Recently I\'ve gotten suggestions to use span<T>\'s in my code, or have seen some answers here on the site which use span\'s - supposedly some kind of container. But - I can\'t find anything like that in the C++ standard library.

So what is this mysterious span<T>, and why (or when) is it a good idea to use it if it\'s non-standard?

What is it?

A span<T> is:

• A very lightweight abstraction of a contiguous sequence of values of type T somewhere in memory.
• Basically a struct { T * const ptr; size_t length; } with a bunch of convenience methods.
• A non-owning type (i.e. a \"reference-type\" rather than a \"value type\"): It never allocates nor deallocates anything and does not keep smart pointers alive.

It was formerly known as an array_view and even earlier as array_ref.

When should I use it?

First, when not to use it:

• Don\'t use it in code that could just take any pair of start & end iterators, like std::sort, std::find_if, std::copy and all of those super-generic templated functions.
• Don\'t use it if you have a standard library container (or a Boost container etc.) which you know is the right fit for your code. It\'s not intended to supplant any of them.

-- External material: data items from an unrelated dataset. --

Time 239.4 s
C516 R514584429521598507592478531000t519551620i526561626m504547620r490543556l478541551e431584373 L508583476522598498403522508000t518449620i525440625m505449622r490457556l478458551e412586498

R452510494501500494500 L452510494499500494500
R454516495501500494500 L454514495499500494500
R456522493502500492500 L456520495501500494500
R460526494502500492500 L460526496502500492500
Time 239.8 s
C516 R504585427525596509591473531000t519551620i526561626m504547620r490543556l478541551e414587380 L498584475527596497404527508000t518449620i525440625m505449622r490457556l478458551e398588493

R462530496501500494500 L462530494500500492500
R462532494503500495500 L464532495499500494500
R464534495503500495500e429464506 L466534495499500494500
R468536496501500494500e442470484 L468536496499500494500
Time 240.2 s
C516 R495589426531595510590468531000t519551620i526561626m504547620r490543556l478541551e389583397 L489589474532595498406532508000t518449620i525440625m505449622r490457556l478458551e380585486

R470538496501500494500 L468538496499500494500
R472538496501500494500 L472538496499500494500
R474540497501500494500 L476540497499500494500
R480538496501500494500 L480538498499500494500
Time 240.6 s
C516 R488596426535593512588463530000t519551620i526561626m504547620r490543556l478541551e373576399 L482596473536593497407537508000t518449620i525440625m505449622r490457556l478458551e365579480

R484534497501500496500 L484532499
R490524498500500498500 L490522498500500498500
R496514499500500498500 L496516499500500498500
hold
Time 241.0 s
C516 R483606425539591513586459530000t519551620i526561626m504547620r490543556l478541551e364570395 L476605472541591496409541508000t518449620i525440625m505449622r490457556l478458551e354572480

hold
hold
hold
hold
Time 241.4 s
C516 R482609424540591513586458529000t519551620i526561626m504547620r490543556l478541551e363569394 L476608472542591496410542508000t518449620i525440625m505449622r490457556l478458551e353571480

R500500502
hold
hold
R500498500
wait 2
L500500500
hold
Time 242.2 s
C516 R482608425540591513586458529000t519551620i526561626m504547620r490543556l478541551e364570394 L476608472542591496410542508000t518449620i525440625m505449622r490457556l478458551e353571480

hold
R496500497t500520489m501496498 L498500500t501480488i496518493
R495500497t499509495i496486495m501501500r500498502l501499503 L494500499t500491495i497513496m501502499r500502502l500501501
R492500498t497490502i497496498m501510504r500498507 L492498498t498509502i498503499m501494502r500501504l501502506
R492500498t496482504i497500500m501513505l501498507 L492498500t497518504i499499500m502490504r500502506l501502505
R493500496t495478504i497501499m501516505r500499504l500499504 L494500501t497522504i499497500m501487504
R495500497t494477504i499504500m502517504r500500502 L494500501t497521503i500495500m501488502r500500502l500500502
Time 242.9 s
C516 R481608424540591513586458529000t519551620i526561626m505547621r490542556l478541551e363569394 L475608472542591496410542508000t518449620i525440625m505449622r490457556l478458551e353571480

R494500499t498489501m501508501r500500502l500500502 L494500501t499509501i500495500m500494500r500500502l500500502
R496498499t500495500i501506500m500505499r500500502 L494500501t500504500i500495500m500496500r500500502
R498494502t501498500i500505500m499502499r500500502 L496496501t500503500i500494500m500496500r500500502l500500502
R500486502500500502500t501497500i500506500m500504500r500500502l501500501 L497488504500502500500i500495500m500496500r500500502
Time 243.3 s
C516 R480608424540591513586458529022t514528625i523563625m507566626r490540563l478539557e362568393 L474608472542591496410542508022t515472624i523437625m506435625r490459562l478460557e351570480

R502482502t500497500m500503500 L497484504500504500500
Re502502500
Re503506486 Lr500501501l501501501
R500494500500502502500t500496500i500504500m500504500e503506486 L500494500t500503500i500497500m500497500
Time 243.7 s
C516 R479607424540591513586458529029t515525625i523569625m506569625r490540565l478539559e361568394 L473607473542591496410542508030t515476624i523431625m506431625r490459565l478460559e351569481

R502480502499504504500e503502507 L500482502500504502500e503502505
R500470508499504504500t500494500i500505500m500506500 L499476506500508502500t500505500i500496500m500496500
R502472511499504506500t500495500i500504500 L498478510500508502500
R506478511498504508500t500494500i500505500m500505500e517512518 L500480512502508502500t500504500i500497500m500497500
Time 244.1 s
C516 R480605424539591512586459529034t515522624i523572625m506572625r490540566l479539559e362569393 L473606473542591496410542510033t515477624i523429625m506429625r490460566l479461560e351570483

Now for when to actually use it:

Use span<T> (respectively, span<const T>) instead of a free-standing T* (respectively const T*) for which you have the length value. So, replace functions like:

  void read_into(int* buffer, size_t buffer_size);

with:

  void read_into(span<int> buffer);

Why should I use it? Why is it a good thing?

Oh, spans are awesome! Using a span...

• means that you can work with that pointer+length / start+end pointer combination like you would with a fancy, pimped-out standard library container, e.g.:

  • for (auto& x : my_span) { /* do stuff */ }
  • std::find_if(my_span.begin(), my_span.end(), some_predicate);
    
    

  ... but with absolutely none of the overhead most container classes incur.

• lets the compiler do more work for you sometimes. For example, this:

  int buffer[BUFFER_SIZE];
  read_into(buffer, BUFFER_SIZE);
  

  becomes this:

  int buffer[BUFFER_SIZE];
  read_into(buffer);
  

  ... which will do what you would want it to do. See also Guideline P.5.

• is the reasonable alternative to pass const vector<T>& to functions when you expect your data to be contiguous in memory. No more getting scolded by high-and-mighty C++ gurus.

• facilitates static analysis, so the compiler might be able to help you catch silly bugs.

• allows for debug-compilation instrumentation for runtime bounds-checking (i.e. span\'s methods will have some bounds-checking code within #ifndef NDEBUG ... #endif)
• indicates that your code (that\'s using the span) doesn\'t own the pointer.

There\'s even more motivation for using spans, which you could find in the C++ core guidelines - but you catch the drift.

Why is it not in the standard library (as of C++17)?

It is in the standard library - but only as of C++20. The reason is that it\'s still pretty new in its current form, conceived in conjunction with the C++ core guidelines project, which has only been taking shape since 2015. (Although as commenters point out, it has earlier history.)

So how do I use it if it\'s not in the standard library yet?

It\'s part of the Core Guidelines\'s Support Library (GSL). Implementations:

• Microsoft / Neil Macintosh\'s GSL contains a standalone implementation: gsl/span
• GSL-Lite is a single-file implementation of the whole GSL (it\'s not that big, don\'t worry), including span<T>.

Note that you can use it with earlier versions of the language standard - C++11 and C++14, not just C++17.

Further reading: You can find all the details and design considerations in the final official proposal before C++17, P0122R7: span: bounds-safe views for sequences of objects by Neal Macintosh and Stephan J. Lavavej. It\'s a bit long though. Also, in C++20, the span comparison semantics changed (following this short paper by Tony van Eeerd).